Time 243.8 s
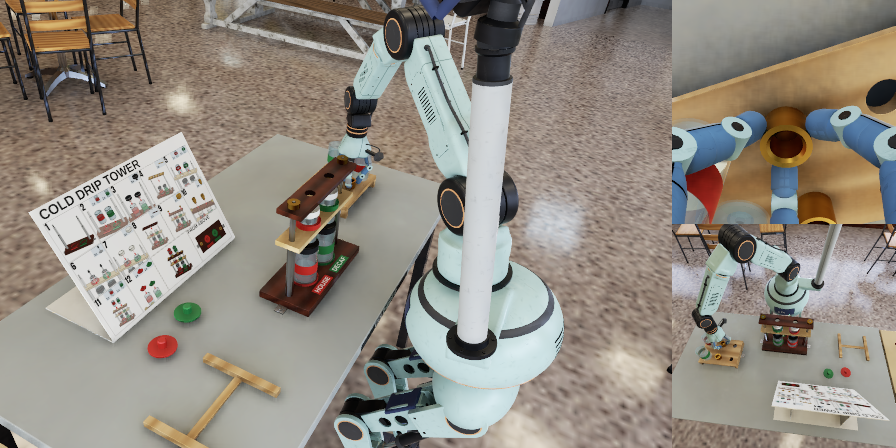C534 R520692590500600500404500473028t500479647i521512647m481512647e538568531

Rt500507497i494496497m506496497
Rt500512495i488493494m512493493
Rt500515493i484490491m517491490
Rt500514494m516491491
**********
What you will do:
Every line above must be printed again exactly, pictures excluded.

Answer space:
Time 243.8 s
C534 R520692590500600500404500473028t500479647i521512647m481512647e538568531

Rt500507497i494496497m506496497
Rt500512495i488493494m512493493
Rt500515493i484490491m517491490
Rt500514494m516491491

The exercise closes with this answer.